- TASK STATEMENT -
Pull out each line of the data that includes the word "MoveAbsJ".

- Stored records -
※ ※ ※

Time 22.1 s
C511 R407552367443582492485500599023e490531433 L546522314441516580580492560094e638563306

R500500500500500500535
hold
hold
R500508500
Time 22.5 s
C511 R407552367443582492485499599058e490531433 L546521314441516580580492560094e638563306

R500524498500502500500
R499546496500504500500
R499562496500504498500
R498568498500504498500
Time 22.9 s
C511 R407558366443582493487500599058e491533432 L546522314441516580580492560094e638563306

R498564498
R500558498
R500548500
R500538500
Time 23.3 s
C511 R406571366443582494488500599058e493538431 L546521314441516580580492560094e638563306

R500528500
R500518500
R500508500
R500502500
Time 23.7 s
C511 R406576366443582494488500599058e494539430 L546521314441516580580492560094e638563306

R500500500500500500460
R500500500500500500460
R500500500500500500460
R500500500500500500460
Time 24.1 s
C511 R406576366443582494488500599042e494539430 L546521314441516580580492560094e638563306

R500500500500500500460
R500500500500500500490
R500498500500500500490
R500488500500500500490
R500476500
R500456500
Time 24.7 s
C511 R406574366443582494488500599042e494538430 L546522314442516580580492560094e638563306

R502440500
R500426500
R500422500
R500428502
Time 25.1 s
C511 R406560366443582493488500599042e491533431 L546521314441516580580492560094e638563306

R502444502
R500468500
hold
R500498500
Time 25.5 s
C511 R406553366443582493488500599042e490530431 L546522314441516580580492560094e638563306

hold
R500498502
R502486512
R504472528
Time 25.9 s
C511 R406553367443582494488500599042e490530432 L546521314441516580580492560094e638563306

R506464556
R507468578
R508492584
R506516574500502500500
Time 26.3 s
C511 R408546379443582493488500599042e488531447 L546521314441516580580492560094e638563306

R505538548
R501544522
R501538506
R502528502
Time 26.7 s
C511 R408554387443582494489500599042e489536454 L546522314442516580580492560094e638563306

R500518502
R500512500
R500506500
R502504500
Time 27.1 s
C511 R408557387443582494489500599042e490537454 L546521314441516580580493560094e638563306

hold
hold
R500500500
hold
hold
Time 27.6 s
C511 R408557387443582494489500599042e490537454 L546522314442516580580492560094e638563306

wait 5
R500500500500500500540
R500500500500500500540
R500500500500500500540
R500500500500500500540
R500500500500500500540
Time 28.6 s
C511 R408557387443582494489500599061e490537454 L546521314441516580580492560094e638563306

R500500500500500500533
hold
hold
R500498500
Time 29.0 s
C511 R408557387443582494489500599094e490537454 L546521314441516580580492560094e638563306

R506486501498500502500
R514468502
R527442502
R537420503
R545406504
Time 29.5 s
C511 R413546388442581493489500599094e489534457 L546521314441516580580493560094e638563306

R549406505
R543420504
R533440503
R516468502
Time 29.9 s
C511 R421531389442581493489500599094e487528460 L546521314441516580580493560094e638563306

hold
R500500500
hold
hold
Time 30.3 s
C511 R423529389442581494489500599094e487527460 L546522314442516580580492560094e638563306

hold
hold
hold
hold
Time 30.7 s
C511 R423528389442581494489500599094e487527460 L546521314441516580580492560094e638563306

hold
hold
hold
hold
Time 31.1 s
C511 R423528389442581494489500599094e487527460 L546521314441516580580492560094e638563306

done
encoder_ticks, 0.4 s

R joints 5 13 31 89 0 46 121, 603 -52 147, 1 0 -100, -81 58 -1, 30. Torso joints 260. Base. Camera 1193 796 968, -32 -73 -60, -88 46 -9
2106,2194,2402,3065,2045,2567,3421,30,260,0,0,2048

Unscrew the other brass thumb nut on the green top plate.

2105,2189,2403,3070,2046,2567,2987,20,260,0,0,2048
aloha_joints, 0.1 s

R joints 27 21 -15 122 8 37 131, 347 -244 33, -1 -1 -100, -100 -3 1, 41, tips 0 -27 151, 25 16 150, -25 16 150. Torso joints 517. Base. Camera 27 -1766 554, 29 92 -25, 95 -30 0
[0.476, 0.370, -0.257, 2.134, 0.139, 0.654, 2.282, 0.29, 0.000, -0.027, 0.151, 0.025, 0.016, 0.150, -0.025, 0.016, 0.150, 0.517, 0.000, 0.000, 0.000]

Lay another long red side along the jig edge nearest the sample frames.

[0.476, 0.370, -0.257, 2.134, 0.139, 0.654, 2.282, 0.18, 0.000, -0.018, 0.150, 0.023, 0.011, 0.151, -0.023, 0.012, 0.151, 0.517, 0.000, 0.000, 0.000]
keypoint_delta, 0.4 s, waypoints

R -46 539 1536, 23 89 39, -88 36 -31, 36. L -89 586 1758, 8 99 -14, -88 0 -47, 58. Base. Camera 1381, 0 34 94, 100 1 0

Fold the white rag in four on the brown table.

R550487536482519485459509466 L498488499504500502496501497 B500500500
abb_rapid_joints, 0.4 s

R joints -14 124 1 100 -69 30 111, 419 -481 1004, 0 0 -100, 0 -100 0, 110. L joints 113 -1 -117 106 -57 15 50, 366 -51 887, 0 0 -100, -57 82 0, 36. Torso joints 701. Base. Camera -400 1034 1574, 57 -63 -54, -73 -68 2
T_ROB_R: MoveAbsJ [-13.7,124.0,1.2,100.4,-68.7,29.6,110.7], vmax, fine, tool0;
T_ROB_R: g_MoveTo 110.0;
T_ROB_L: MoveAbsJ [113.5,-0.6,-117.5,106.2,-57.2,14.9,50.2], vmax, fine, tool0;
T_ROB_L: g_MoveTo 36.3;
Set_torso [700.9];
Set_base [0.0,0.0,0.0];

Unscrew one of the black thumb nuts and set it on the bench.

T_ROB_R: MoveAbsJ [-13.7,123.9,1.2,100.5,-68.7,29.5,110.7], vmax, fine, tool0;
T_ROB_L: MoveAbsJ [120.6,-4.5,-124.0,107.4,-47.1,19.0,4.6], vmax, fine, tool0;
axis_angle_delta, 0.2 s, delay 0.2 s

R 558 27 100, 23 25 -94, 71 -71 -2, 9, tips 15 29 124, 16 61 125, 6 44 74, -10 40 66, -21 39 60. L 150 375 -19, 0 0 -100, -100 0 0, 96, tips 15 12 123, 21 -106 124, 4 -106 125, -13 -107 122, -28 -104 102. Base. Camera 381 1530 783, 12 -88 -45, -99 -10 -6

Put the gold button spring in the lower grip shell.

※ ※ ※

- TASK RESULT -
T_ROB_R: MoveAbsJ [-13.7,124.0,1.2,100.4,-68.7,29.6,110.7], vmax, fine, tool0;
T_ROB_L: MoveAbsJ [113.5,-0.6,-117.5,106.2,-57.2,14.9,50.2], vmax, fine, tool0;
T_ROB_R: MoveAbsJ [-13.7,123.9,1.2,100.5,-68.7,29.5,110.7], vmax, fine, tool0;
T_ROB_L: MoveAbsJ [120.6,-4.5,-124.0,107.4,-47.1,19.0,4.6], vmax, fine, tool0;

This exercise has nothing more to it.